“Albeit it does not moves”

People, nowadays, are so stuck up in their frenzied, hysterical routine that it is almost impossible to stop one second and think: “Why am I living this life? Was this what I wanted? Am I pursuing my ideals?”. 

These questions are though, most of the time they remain un-answered, but the last one… the last one is maybe the hardest one and it is also the driving question. Answering it can probably change the life, it can make us leave our routine and start living the life we always dreamt.
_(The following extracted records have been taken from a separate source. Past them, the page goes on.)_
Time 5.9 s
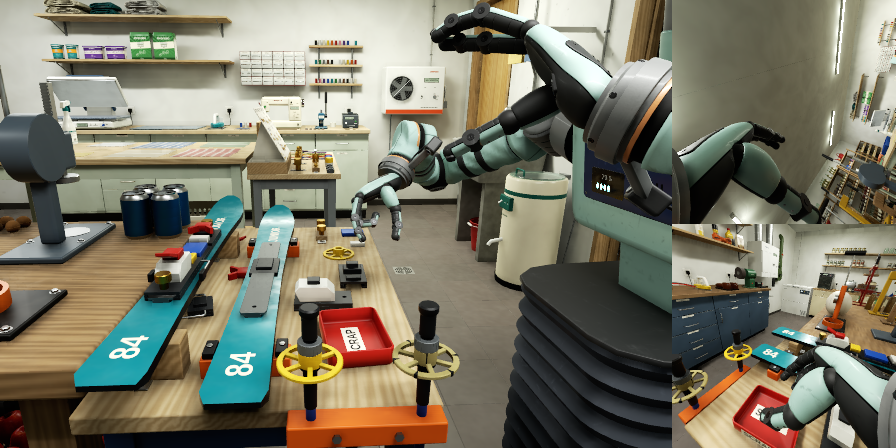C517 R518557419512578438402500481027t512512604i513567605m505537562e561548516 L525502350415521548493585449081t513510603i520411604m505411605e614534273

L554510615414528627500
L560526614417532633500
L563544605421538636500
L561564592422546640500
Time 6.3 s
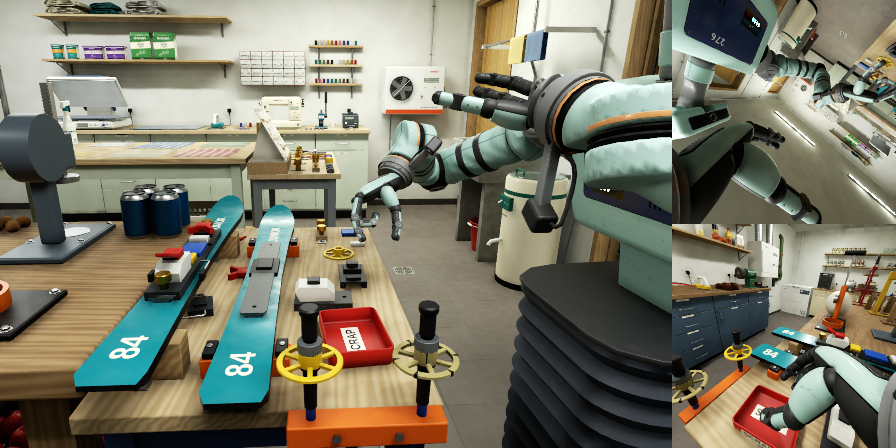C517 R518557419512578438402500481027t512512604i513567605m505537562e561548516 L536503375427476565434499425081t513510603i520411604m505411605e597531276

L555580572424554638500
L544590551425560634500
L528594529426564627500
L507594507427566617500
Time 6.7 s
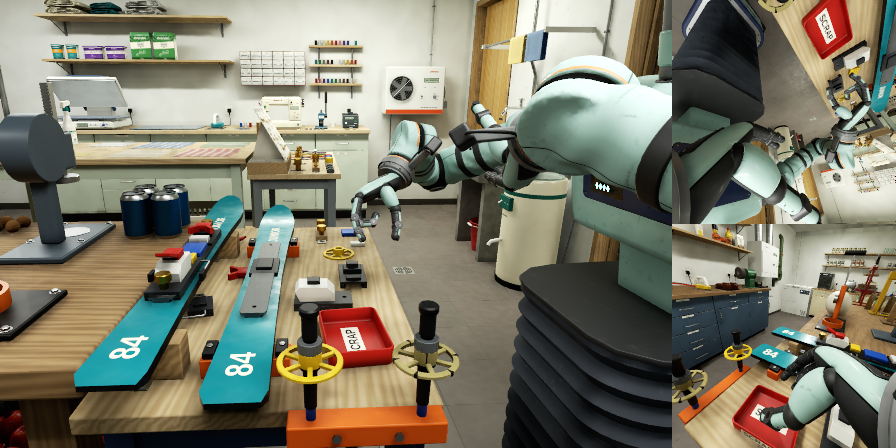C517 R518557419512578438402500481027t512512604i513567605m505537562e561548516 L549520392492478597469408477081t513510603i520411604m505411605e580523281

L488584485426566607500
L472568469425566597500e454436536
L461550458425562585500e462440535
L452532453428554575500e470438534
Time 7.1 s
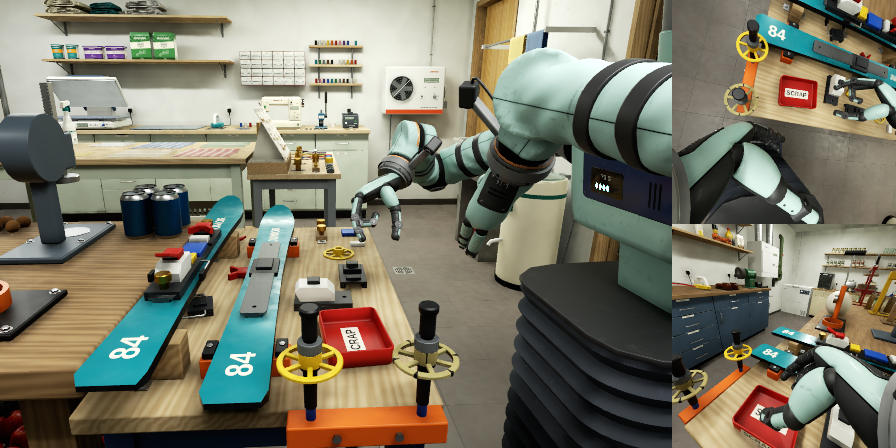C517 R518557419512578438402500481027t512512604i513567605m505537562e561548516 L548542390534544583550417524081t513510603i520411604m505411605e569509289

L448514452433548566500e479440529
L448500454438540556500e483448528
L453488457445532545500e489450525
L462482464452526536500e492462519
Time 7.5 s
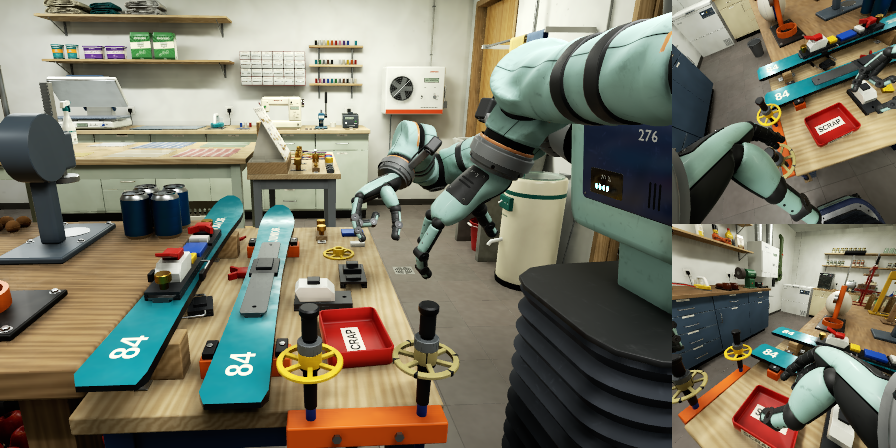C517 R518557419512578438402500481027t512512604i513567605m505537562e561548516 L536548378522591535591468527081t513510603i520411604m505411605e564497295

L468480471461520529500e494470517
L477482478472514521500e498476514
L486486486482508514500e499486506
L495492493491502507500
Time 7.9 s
This may seem something for millennials and Gen-Z-ers, but it actually isn’t. People who followed ideals have always existed, and we all used to look up to them: leaders, commanders, messiahs, entrepreneurs but also common persons. Ideals are not a property of sensitive people or a generation, they cross generations and ages. 

Principles and beliefs don’t need to reflect any common accepted morality, ideals and dreams can be detached from sense of good and usefulness for the community. Lev Tolstoi used to say: “It is not possible to live without an ideal, even the vilest, vanity, greed, but that it is placed as an ideal”.

Following an ideal is not so easy, life hits hard, or can smoothly lead us to forget our principles and living the routine, which is much easier. Humans are lazy in general, the question is: is this really living? Or is it simply surviving? 

Once we start to realize what we want to be and take steps towards that direction, no matter what the difficulties are, we will be living in those moments, and even if struggling with the world, we will be truly living. Hard times will pass and once they do, we discover that it was better to have felt those emotions than the routine.

Martin Luther King, murdered following his dreams

Struggling and following principles is what we call INTEGRITY, and we should always prefer living for those principles. Ask yourself: do I prefer having relationships with people of ideals and principles or someone who has nothing to fight for? Usually, the former communicate openly and honestly, they lead by example, and stay calm and positive. 

Billionaire Warren Buffet, considered by many insiders the best and most famous investor in recent times (he is also Bill Gates’s best friend), said: “We look for three things when we hire people. We look for intelligence, we look for initiative or energy, and we look for integrity. And if they don’t have the latter, the first two will kill you, because if you’re going to get someone without integrity, you want them lazy and dumb.”

In an age where human values are slowly being erased by the ideas of prevarication, competition and struggle for survival, integer people are trustworthy, and when you choose who you want on your side (as partners, friends, best friends, colleagues and so on), always ask yourself what you really want from them. Do you want someone who talks openly? Do you want someone who practices what he preaches? Do you want someone who is accountable? And in the meantime, try to be an integer person yourself.